Le BRICS devient un outil fondamental dans l’affrontement caractérisant la crise centrale du Système, bien plus qu’une alternative à l’ordre ancien qui s’effondre qu’il pouvait prétendre être à ses débuts. Avec ce point de vue, nous divergeons de ces analyses qui font du BRICS l’institution alternative à celle du bloc BAO, comme nous divergeons tout aussi radicalement de ceux qui mettaient en doute sa cohésion et sa durée au nom de leur seule analyse économiste. Comme le constate Lavrov, le BRICS est une entreprise géopolitique, mais elle n’est pas là pour faire perdurer cette fonction puisque la géopolitique n’a plus guère d’importance, mais pour se référer à cette force de rangement ancienne qu’est cette même géopolitique, à laquelle répond la prépondérance US. Ainsi se fait l’attaque (du BRICS) contre la prépondérance US, grâce à cet outil obsolescent d’un rangement géopolitique mais encore efficace pour ceux qui croient encore au rangement géopolitique, qui est une manifestation en perdition des conceptions de puissance déchaînée des USA. Nous soutenons l’explication selon laquelle, pour nous, le BRICS, n’est pas l’instrument de l’avenir, soit d’une puissance à venir, soit d’une structure de puissance à venir, parce que l’avenir dépend de bien trop de facteurs étrangers puissants à cette logique pour qu’elle puisse être organisée par un seul composant. Non, le rôle principal du BRICS, malgré ce qu’en veulent ses membres, est bien celui que perçoivent les USA, – leur paranoïa étant finalement la règle de fonctionnement du Système : le BRICS formé pour porter une attaque puissante contre le Système dont dépend les USA, et le bloc BAO d’une façon générale. C'est un rôle fondamental,n qui justifie toute l'importance qu'on accorde au BRIUCS.
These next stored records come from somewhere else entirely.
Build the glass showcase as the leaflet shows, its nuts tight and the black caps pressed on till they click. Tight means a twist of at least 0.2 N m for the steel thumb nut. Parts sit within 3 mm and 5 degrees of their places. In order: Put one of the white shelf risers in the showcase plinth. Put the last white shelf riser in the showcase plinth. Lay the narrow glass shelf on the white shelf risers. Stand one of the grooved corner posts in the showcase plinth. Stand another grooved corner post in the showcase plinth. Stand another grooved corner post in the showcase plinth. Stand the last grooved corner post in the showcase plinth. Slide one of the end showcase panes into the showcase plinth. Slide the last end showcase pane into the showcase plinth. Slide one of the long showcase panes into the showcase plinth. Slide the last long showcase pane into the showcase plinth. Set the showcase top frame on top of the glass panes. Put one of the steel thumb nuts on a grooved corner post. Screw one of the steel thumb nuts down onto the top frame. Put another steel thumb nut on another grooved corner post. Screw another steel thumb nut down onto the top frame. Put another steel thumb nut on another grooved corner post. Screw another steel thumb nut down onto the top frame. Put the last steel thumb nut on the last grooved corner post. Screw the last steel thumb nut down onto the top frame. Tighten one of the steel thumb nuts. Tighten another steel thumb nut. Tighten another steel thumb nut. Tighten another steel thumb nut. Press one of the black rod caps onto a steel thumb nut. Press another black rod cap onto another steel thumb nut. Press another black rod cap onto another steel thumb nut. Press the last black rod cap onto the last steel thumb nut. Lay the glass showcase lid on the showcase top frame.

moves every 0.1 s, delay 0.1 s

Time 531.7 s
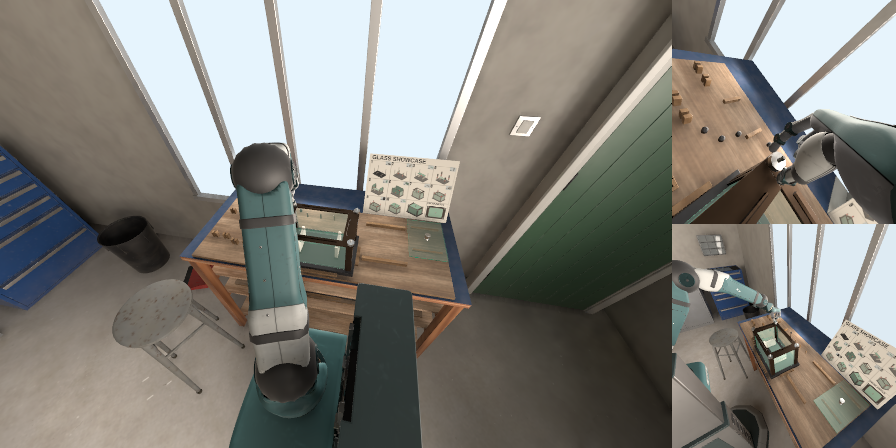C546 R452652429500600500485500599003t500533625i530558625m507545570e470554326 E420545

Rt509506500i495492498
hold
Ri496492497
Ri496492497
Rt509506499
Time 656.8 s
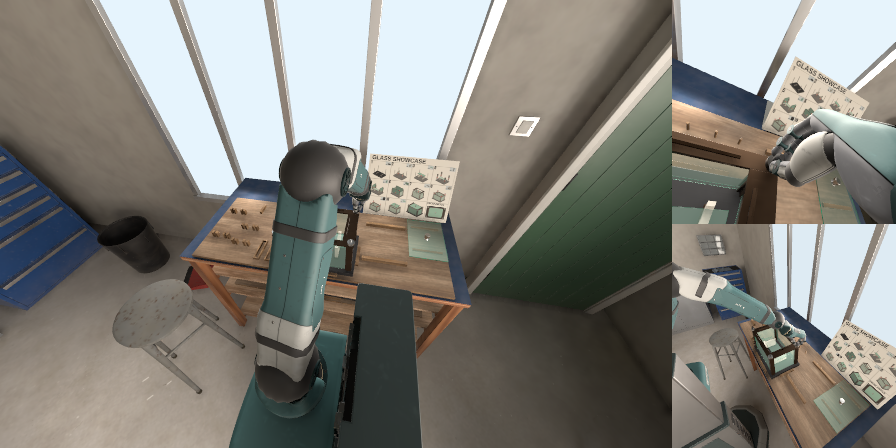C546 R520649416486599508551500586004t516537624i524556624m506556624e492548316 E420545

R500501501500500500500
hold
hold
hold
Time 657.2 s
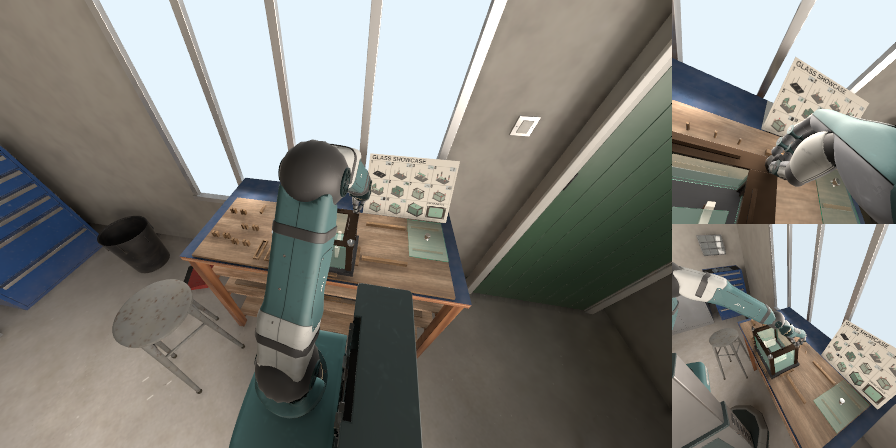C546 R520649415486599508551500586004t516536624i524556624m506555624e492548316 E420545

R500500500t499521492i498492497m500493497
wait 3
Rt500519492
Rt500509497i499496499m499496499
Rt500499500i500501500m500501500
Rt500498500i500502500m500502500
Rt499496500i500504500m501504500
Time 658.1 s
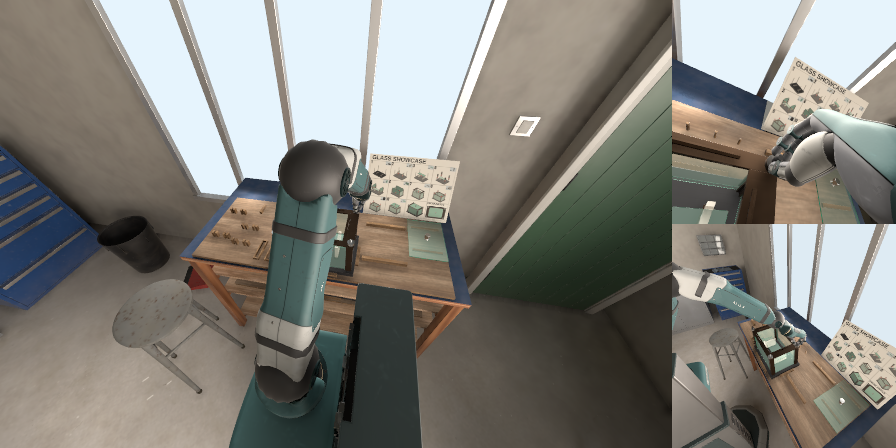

Le BRIC devenu BRICS est d’un intérêt prodigieux, surtout parce qu’il porte en lui le destin fatal du G20. Le G20 était une extension du G8 pour offrir avec condescendance un strapontin à quelques “émergents” avec lesquels il était de bonne politique de montrer une politesse convenue ; à partir de l’automne 2008, il est devenu la bouée de sauvetage du bloc BAO, enterrant le G8 pour l’occasion, les pays américanistes-occidentalistes trouvant soudain bien du charme aux “émergents” chargés brusquement des vertus de la puissance économique et pouvant éventuellement participer au sauvetage du Système ; désormais, le G20 est sur la voie de son naufrage dans l’indifférence, le BRIC devenu BRICS ayant montré que les “émergents” entendaient s’organiser eux-mêmes. Le BRICS commence donc à être nommé “G5” par les américanistes-occidentalistes, signe du respect nouveau qu’ils éprouvent pour lui, et de l’espoir qu’avec cet numérotation très américaniste-occidentaliste il s’inscrira à son rang dans la structure américaniste-occidentaliste. Cet espoir n’a strictement aucune raison d’être.